Nou Bouke | The making of a documentary

About Nou Bouke

The title comes from words scrawled on the decrepit walls of buildings reduced to rubble by the monstrous earthquake that turned Haiti into the site of one of the world’s cruelest tragedies.

Nou Bouke, the Creole term for "We’re Tired," is a testament to the harsh reality for many in the Western Hemisphere's most desperate nation. In less than a minute, as many as 300,000 people were dead, most of them buried beneath houses, schools, hotels, businesses and government buildings that shook, buckled and then collapsed into a pile of debris.

This feature-length documentary -- a first for The Miami Herald and El Nuevo Herald -- will focus on Haiti's past, present and future in light of the apocalyptic Jan. 12 quake that now marks a new chapter in the nation's history.

As the Caribbean nation faces perhaps its most challenging crossroads due to the immense loss of life and property resulting from the tragedy, Nou Bouke presents a comprehensive look at the Haitian polemic.
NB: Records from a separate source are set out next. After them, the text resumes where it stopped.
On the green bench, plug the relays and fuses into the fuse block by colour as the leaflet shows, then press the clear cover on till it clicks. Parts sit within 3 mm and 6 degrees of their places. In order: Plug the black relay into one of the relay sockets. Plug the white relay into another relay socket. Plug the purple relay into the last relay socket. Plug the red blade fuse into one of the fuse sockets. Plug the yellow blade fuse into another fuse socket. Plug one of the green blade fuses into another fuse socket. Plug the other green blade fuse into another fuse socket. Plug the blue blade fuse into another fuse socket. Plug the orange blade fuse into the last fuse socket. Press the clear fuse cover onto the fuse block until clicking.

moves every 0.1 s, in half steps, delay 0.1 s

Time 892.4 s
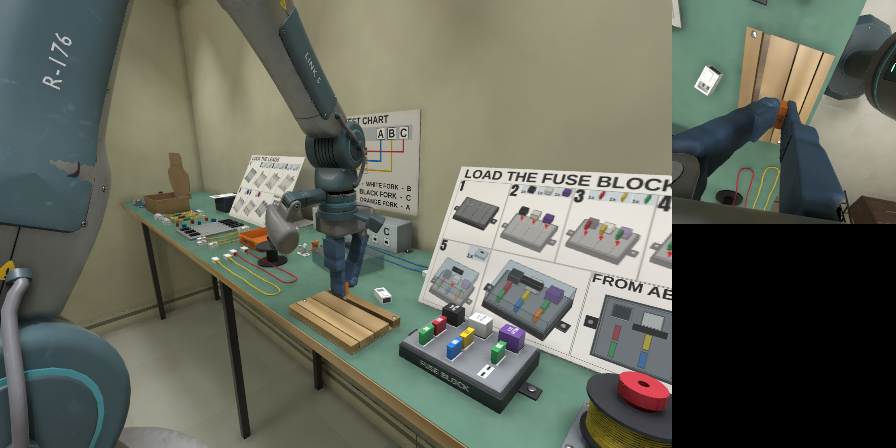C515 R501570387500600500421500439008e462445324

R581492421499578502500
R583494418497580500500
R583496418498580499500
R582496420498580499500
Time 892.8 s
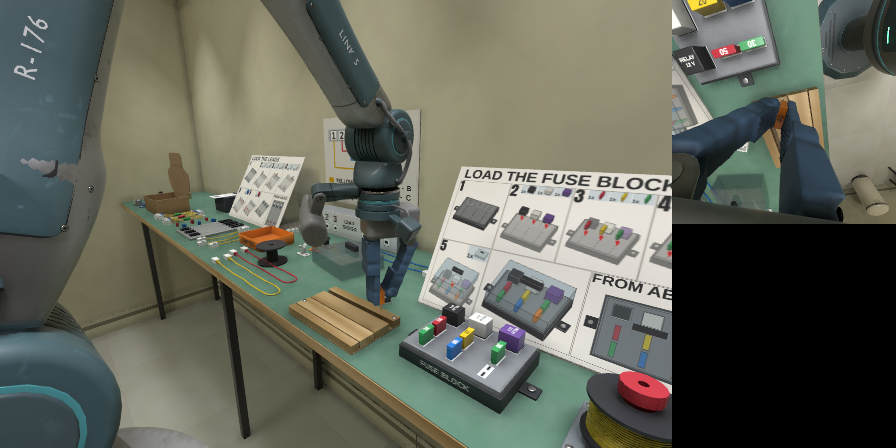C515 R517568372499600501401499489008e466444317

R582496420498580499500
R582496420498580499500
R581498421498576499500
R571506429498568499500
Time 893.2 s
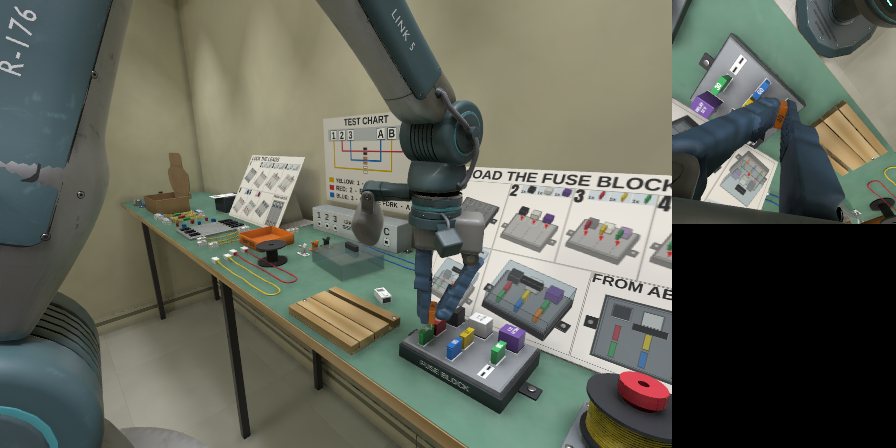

It is a representative mosaic that depicts the many perspectives that surround the hopes and aspirations of the Haitian people as they move forward into a future full of uncertainty.

About the bloggers

JOE CARDONA, producer/director
Joe Cardona was born in San Juan, Puerto Rico (of Cuban parents) on "all saints'day" 1967. He has directed 11 feature length documentaries, mostly dealing with issues of cultural identity and Cuban history: Adios Patria, Café con Leche, The Flight of Pedro Pan, Jose Marti: Legacy of Freedom, Havana: Portrait of Yesteryear, Honey Girl, White Elephant, and Celia the Queen. Nine of these documentaries have aired on WPBT2 and PBS affiliates throughout the U.S. as well as various outlets throughout Europe and Latin America. Joe has also directed, produced and written two feature films, Water, Mud and Factories and Bro. Both films have traveled the world through film festivals and the film Bro was been awarded the prestigious Flickapalooza Film Festival's "Best Screenplay" (2001) award.
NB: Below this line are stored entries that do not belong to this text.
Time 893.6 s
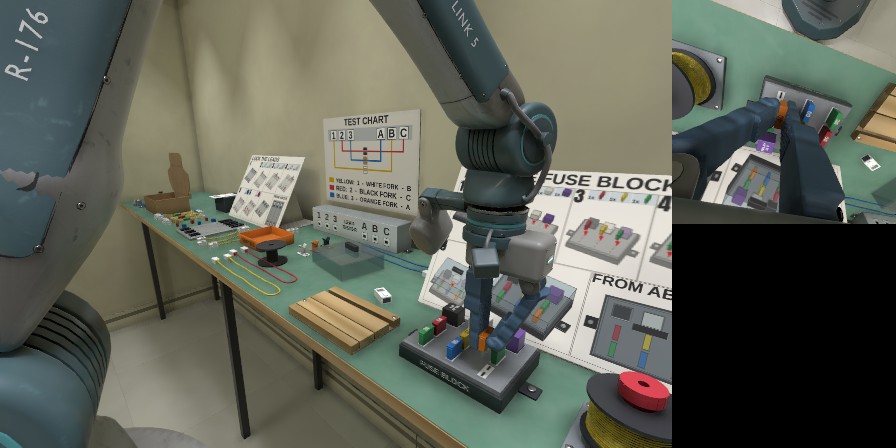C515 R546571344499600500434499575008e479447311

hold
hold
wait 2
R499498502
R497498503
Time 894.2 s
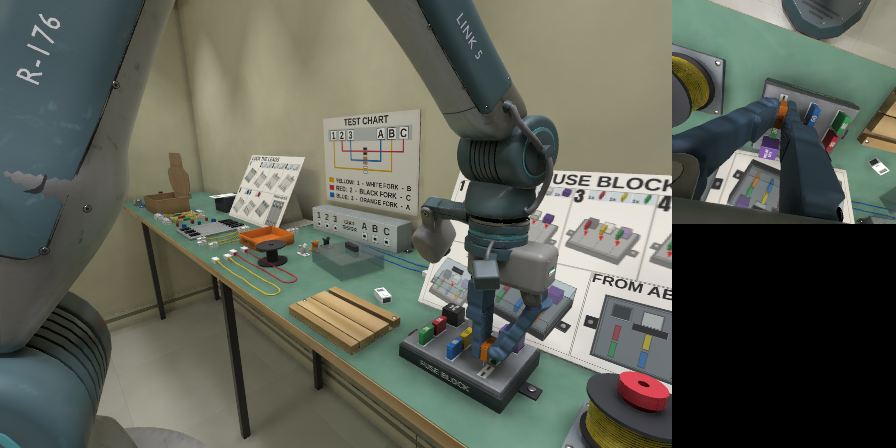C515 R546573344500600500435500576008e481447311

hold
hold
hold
JOSE IGLESIAS, director of photography
Photojournalist/videographer Jose Iglesias has worked for The Miami Herald since 1991. Born in Havana, Cuba, he fled the island following Fidel Castro’s 1959 revolution. He joined the visual staff at El Nuevo Herald earlier this year and has been covering the aftermath of the earthquake since January. His videos are being used by both newspapers.
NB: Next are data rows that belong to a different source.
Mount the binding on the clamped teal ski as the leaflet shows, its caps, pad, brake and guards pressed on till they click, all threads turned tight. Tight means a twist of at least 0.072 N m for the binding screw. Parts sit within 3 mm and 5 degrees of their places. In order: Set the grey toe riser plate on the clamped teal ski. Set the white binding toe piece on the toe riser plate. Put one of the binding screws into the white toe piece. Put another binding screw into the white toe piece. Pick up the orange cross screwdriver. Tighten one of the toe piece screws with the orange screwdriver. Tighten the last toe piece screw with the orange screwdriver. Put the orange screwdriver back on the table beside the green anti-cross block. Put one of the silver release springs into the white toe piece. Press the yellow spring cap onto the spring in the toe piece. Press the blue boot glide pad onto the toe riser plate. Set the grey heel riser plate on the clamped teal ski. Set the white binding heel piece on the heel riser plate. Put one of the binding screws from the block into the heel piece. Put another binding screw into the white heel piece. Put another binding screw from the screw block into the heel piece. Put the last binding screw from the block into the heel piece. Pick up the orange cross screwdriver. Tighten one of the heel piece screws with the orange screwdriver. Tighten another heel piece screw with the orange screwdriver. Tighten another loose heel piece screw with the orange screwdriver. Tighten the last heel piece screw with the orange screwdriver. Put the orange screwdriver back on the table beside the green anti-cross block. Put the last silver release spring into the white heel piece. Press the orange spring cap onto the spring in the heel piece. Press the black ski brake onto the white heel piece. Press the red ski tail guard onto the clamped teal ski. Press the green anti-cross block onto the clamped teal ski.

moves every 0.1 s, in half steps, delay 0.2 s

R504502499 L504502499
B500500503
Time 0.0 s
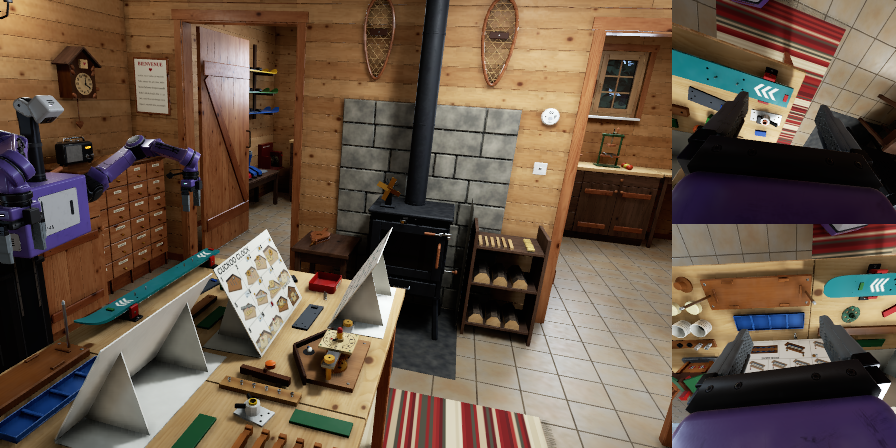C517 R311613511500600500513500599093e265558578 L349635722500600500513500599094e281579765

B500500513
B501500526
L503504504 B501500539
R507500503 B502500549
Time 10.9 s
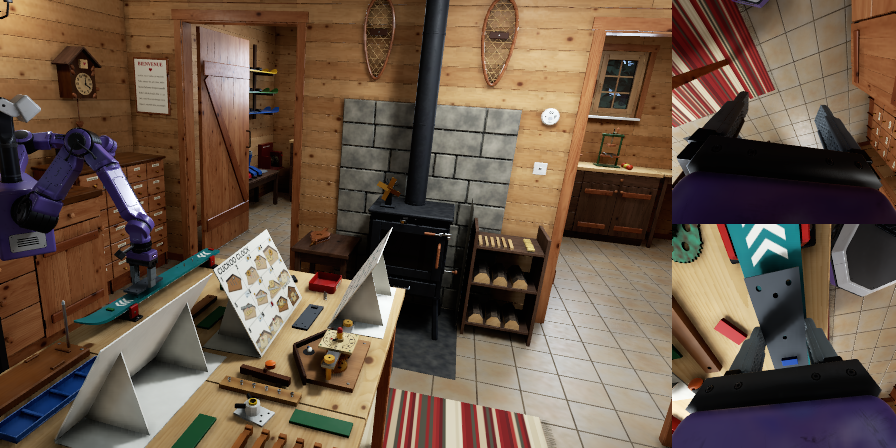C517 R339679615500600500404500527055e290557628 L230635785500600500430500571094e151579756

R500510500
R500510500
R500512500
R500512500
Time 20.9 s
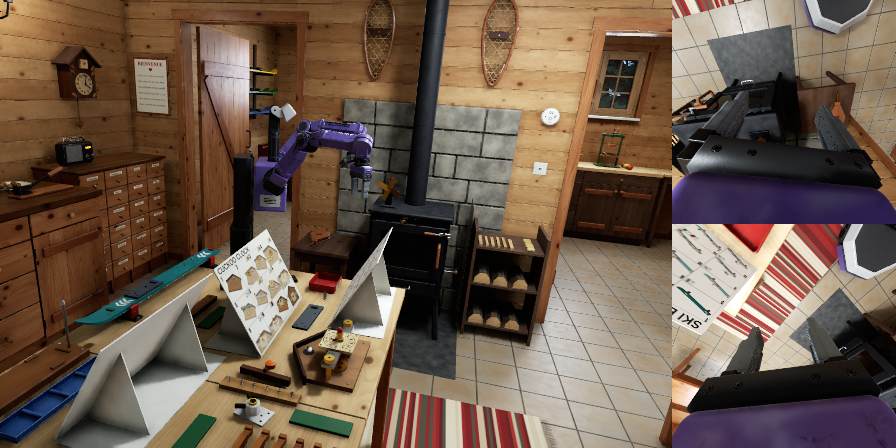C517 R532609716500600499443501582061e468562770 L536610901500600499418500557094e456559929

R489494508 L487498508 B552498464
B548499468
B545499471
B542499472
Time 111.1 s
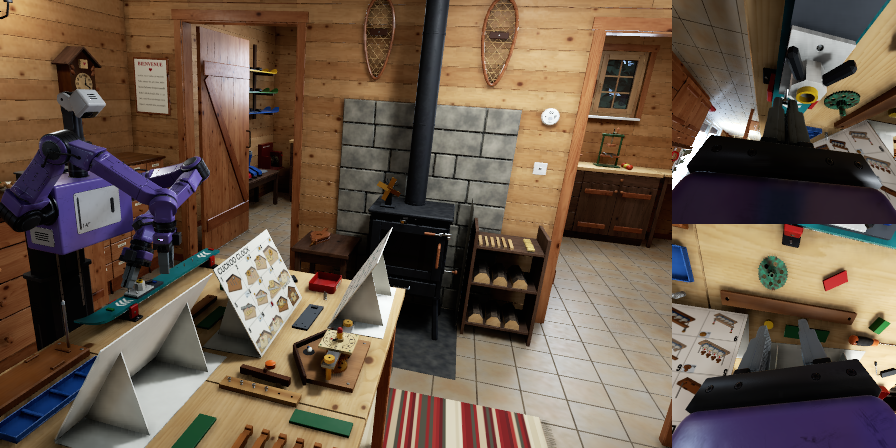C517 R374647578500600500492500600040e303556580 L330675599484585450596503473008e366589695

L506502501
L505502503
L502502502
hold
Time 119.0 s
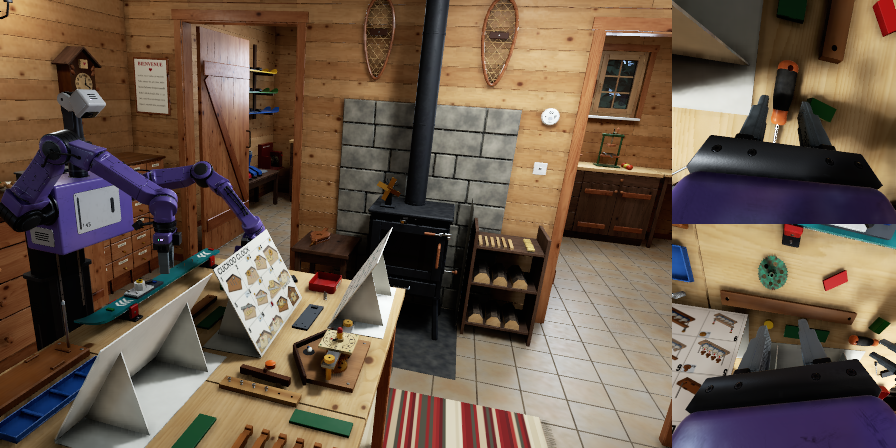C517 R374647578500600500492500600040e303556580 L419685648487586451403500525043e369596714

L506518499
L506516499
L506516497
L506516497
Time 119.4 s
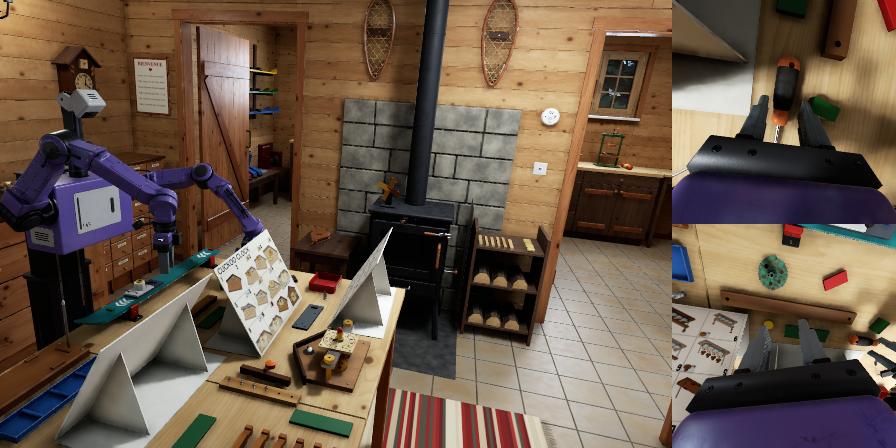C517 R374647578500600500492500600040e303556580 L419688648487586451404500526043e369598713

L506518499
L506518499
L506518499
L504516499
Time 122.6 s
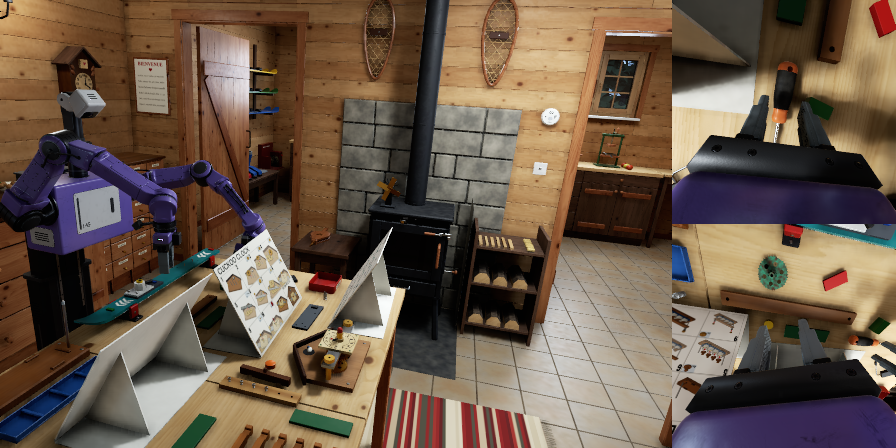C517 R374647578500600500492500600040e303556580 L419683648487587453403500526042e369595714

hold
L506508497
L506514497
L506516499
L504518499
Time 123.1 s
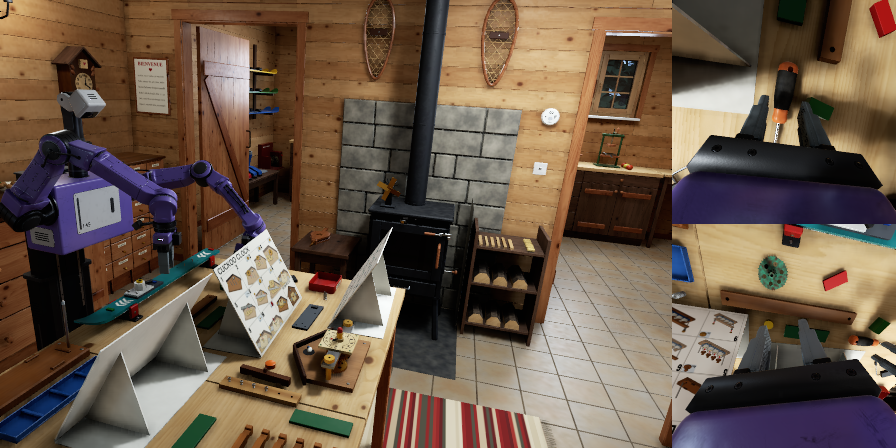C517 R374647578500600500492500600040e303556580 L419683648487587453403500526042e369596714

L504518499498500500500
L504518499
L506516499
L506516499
NANCY SAN MARTIN, executive producer
Nancy San Martin, interactive editor at The Miami Herald, is a veteran journalist with more than 20 years of experience. Her journalism endeavors began as a college intern at The Miami Herald. She was hired upon graduation and spent three years covering South Florida's diverse communities. In 1992, Nancy joined the Sun-Sentinel, where her responsibilities as immigration reporter led to overseas assignments in Cuba, Haiti and other Caribbean nations. In 1998, Nancy accepted a post in El Paso to cover the Southwest border for the Dallas Morning News. She returned to The Miami Herald in 2001 and has covered stories that have taken her across Latin America and as far away as Afghanistan. Nancy is a Harvard Nieman Fellow, Class of 2006, and served on the board of the National Association of Hispanic Journalists from 1990-1994.